In an era of increasing political salience, firm-level political risk, including policy uncertainty, regulatory threats and partisan favoritism has a significant effect on asset pricing, capital structure and investment decisions. Path-breaking research by scholars attests to these effects—yet they treat risk as exogenous, ignoring its responsiveness to changes in party identification(s). We fill this gap by looking at risk changing endogenously when firms enter and exit U.S. politicians’ stock portfolios, using lawmakers’ trades as natural experiments both in the formation of alliances and their subsequent dissolution.
In our analysis, we rely on granular transaction-level openness from congressional traders as well as common firm fundamentals and known measures of political risk. This results in a monitoring of events at firm-level frequency from open diary data, recording both entry (new positions or increases) and exit (reductions or complete disposals) for public firms.
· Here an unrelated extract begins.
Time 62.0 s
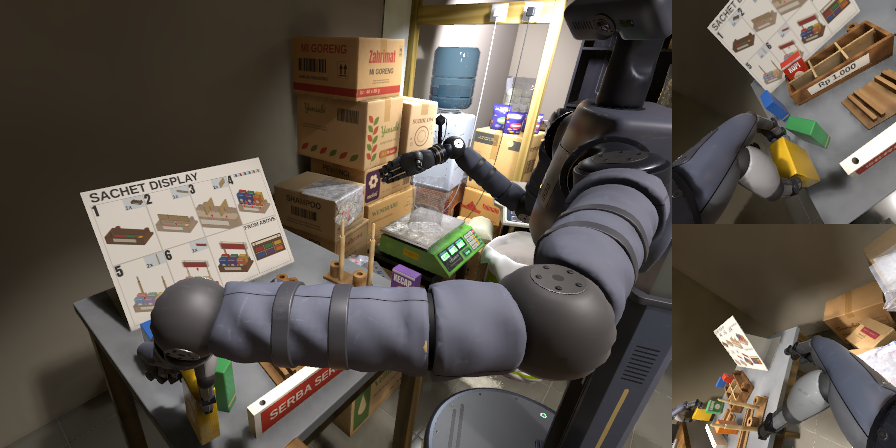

We leverage intra-firm variation before and after events, as initiations or increases represent an endorsement (e.g., increased visibility to committees), while reductions or sales serve as severed connections (e.g., divestitures post-scandals).
We contribute to political finance by bridging ownership and risk channels systematically, thus deepening studies of congressional trading benefits and crony capitalism. Robustness to alternative specifications indicates one's ability to be applied to a broader set of contexts. Implications protect investors from this type of policy-induced volatility, assist regulators in deciding how to craft disclosure laws such as the STOCK Act, and guide researchers on how to structurally represent endogenous policy uncertainty within an asset pricing framework.